这两天,微信朋友圈中有两位女性比较火爆(阴盛阳衰,没有办法),一是远在美国马里兰大学的于毕业典礼上发言的Yang Shuping,一是近在眼前的浙大校友鲁瑾。马里兰大学的杨同学在发言中主要讲了两点:一是美国空气清新,二是言论自由。结果视频传回国内后,引起轩然大波,许多人骂她辱华,人肉其人及家庭背景,当然也少不了有人挺她。而当鲁瑾讽刺母校大肆张扬、奢华无比的百二十年校庆时,校友们受不了了,开始对她进行人身攻击。有人问我如何看,我答她们只不过公开讲了点别人私底下才说的真话而已。假如以鸟喻人的话,则杨同学和鲁瑾就是那出头的鸟儿,不打你打谁!我以前的同事现在美国陪孩子读书,除了那位杨同学说的两点外,她还说美国的饮用水与食品均十分安全,完全不用担心水中含抗生素,食品中有农药残留和苏丹红、三聚氰胺之类,社会治安良好,可也不见有人去攻击她呀,因为她只是私底下讲讲,没有出头吗。出头鸟之下场如此。可见她们对中国传统文化继承得不够好,居然连“枪打出头鸟”的常识都不知道,活该。
与不知危险的出头鸟相比,鸵鸟可称之为藏头鸟,它的品质无比宝贵,凡事但求平安,决不肯冒半点险,遇到危险,当逃无可逃、躲无可躲时,它就一头扎进沙堆里,眼不见为净,哪管你身后洪水滔天。这样的鸵鸟比比皆是,不讲究吃喝,很好饲养,也少生病,体重可达一百公斤,寿命可至七十年。当你同他讲什么腐败呀、经济下行啦等等不好的消息时,他一概塞耳不闻,只关心自己的收入与养老金,还有就是吃吃喝喝、玩玩乐乐。假如你把话稍微说得狠了点,他就会将头一下子扎进沙堆里,以躲避危险。可鸵鸟不知道的是,前几天有这么则新闻:安徽省安庆市太湖县弥陀镇真君村一老人专门饲养鸵鸟牟利,粗略估算,一只鸵鸟能卖到两万多元,鸵鸟之肉可卖、皮可卖,蛋亦可卖,简直浑身是宝啊。如此说来,我们的日子很快将会比盛产石油的沙特、科威特还要好过,因为我们遍地都是鸵鸟嘛。

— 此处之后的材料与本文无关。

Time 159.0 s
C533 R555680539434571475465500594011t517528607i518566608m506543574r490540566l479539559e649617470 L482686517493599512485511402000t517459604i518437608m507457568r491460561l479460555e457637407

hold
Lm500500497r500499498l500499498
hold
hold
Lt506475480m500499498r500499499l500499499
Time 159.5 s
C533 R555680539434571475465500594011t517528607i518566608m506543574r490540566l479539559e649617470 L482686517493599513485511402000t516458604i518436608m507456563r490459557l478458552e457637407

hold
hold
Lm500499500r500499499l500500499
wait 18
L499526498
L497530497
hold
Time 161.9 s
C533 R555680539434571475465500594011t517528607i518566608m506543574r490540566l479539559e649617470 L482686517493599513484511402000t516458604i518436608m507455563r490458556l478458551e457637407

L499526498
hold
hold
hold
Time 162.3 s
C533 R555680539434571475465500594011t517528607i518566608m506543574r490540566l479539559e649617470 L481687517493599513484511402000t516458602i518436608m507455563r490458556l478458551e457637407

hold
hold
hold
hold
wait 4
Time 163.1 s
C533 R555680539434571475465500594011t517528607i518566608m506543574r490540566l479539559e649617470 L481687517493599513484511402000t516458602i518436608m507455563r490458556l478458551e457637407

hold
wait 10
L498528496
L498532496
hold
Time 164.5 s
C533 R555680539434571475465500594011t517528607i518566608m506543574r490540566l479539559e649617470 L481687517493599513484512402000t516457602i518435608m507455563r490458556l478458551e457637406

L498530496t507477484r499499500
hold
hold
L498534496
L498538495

鸵鸟之外,鹦鹉也不少,且全部养在金、银、铜、铁、竹笼里和即将养在各种笼子里的。比如那只叫蛋的鹦鹉,虽满嘴叫着仁义礼智信,可你怎么听,他叫的和孔孟嘴里说出来的都不太一样,形似而神不似啊,比如孟子的“民为贵,社稷次之,君为轻”之类,就全部被他的学舌给轻松化解掉了,自然而然,不露半点痕迹!再如那名叫鱼的鹦鹉,在遇到天灾人祸时,更是巧妙地为主人分忧解难,将视线引向海外敌对势力的捣乱。还有那个名字叫得更是直截了当——“喂”,你喂我,我为你歌唱嘛,当他酒足饭饱之后,便会翩翩起舞,满嘴不离“振兴”“崛起”啊,整个一曲威风锣鼓,气势雄伟,铿锵有力,十分动听!类似的鹦鹉多极了,有养在金、银、铜笼子里的,也有关在铁笼甚至竹笼子里的;有的学人话学得像,也有的学不太像,但它们有一共同点——喜欢学舌,歌唱不止。假如你一日不让他歌唱,那简直会要了他的老命!

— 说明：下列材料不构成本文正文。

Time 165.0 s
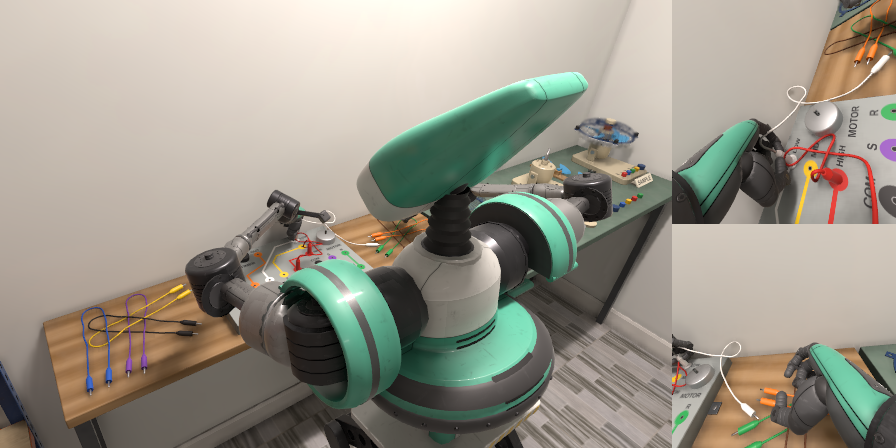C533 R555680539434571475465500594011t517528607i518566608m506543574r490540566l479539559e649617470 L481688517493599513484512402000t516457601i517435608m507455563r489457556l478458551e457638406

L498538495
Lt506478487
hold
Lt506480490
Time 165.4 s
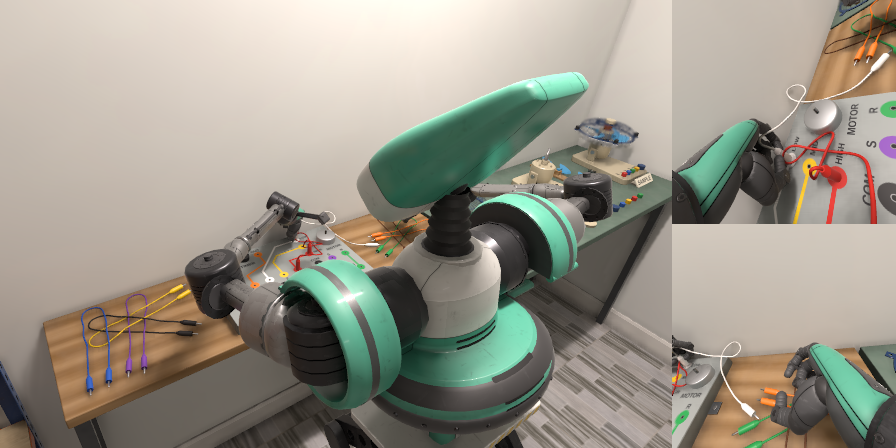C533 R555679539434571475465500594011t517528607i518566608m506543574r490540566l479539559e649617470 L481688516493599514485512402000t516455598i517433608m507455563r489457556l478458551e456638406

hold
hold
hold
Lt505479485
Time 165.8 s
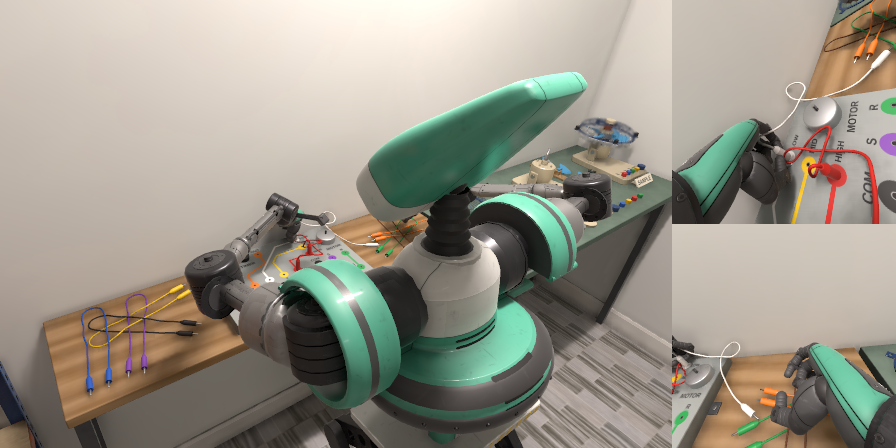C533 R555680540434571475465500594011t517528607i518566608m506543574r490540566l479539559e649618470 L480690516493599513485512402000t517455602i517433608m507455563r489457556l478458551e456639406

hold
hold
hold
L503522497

但也有专和鹦鹉作对的,如乌鸦。乌鸦据说是鸟类中最富智慧的,可他的叫声太难听了,国人一般不大喜欢,觉得他的叫声令人丧气,可他的丧气话中往往传递出实情来。比如已故的储安平、张中晓、顾准、周有光,及健在的张千帆、资中筠、钱理群、陈丹青、柴静、张鸣等就全属于乌鸦,尽说些令人丧气的大实话。可假如你能少安毋躁,静下心来排除偏见认真听听,还真是那么回事。当这些真话进入你内心,落实到行动上,或许就可避开许多未知的风险。不见苏格拉底在受审时这样说:“我就像一只牛虻,整天到处叮住你们不放,唤醒你们,说服你们,指责你们……我要让你们知道,要是杀死像我这样的人,那么对你们自己造成的损害将会超过对我的残害。”别看牛虻属于昆虫,老实说,我们民族中偏偏极为缺乏这类牛虻,因为就是上述乌鸦叫的那几句大实话,已经有人受不了了,更何况你要叮他的肉,喝他的血了!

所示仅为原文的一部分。